Тогда повсюду было множество интересных людей. Кафе, расположенные на Монпарнасе, постоянно поглощали и извергали их — французских художников, русских танцоров, американских писателей. Каждый вечер можно было наблюдать, как Пикассо возвращается из Сен-Жермен к себе домой на улицу Огюстен; он всегда ходил одним и тем же путем, спокойно поглядывая на всех и на все. В те дни каждый мог почувствовать себя художником на улицах Парижа, даже освещение способствовало этому, игра теней на зданиях, мосты, разбивающие сердце своей красотой, и прекрасные женщины в черных платьях от Шанель, облегающих точеные фигурки, они курили и, смеясь, запрокидывали головы. Можно было зайти в любое кафе — всюду царил этот восхитительный хаос, — заказать перно или ром «Сент-Джеймс» и чувствовать, как от счастья быть вдвоем кружится голова.
«Послушай, — сказал Дон Стюарт как-то вечером, когда мы сидели веселые и сильно поддатые в „Селекте“. — У тебя с Хемом идеальные отношения. Нет, — запутался он, и на лице его было написано волнение. — Святые отношения. Вот что я хотел сказать».
«Как мило с твоей стороны, Дон. Ты сам прекрасный человек». Я тронула его плечо, боясь, как бы он не расплакался. Дон писал юмористические рассказы, а всем известно, что юмористы в глубине души самые серьезные и чувствительные люди. Он еще не был женат, но кое-какие перспективы маячили на горизонте, и для него было важно знать, что супружество может быть гармоничным и крепким.

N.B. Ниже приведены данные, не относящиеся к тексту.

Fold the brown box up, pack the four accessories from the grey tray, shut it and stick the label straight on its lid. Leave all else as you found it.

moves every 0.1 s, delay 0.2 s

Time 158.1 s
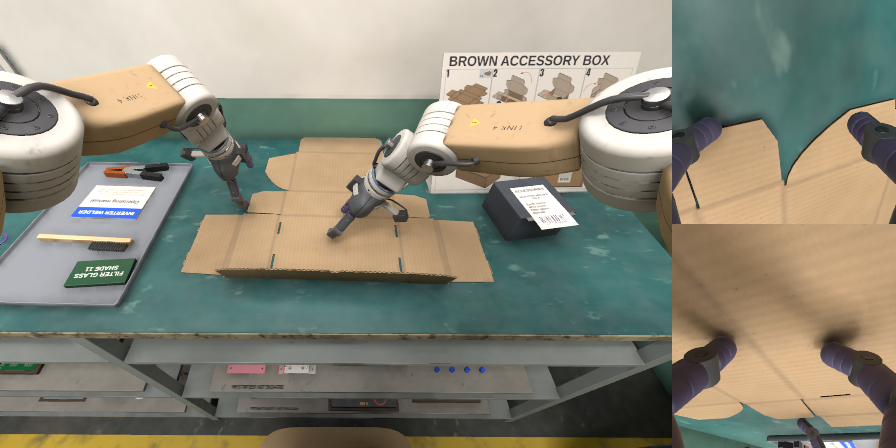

Не все тогда разделяли идею семьи. Соединить свою судьбу с другим человеком означало, что ты веришь в будущее и принимаешь прошлое, что история, традиция и надежда объединились, чтобы поддержать тебя. Но разразилась война, которая унесла жизни прекрасных молодых людей, а вместе с ними и нашу надежду. Остался только сегодняшний день, им и жили, не думая о завтрашнем, не говоря уж об отдаленном будущем. Спасением от мыслей была выпивка, море разливанное выпивки, все известные пороки и много веревки, чтоб, если что, повеситься. Но некоторые из нас, немногие, ставили на семью. И хотя я вовсе не считала себя святой, но чувствовала: то, что есть между нами, редкое и настоящее явление; семья, которую мы построили и продолжаем строить, — наше спасение.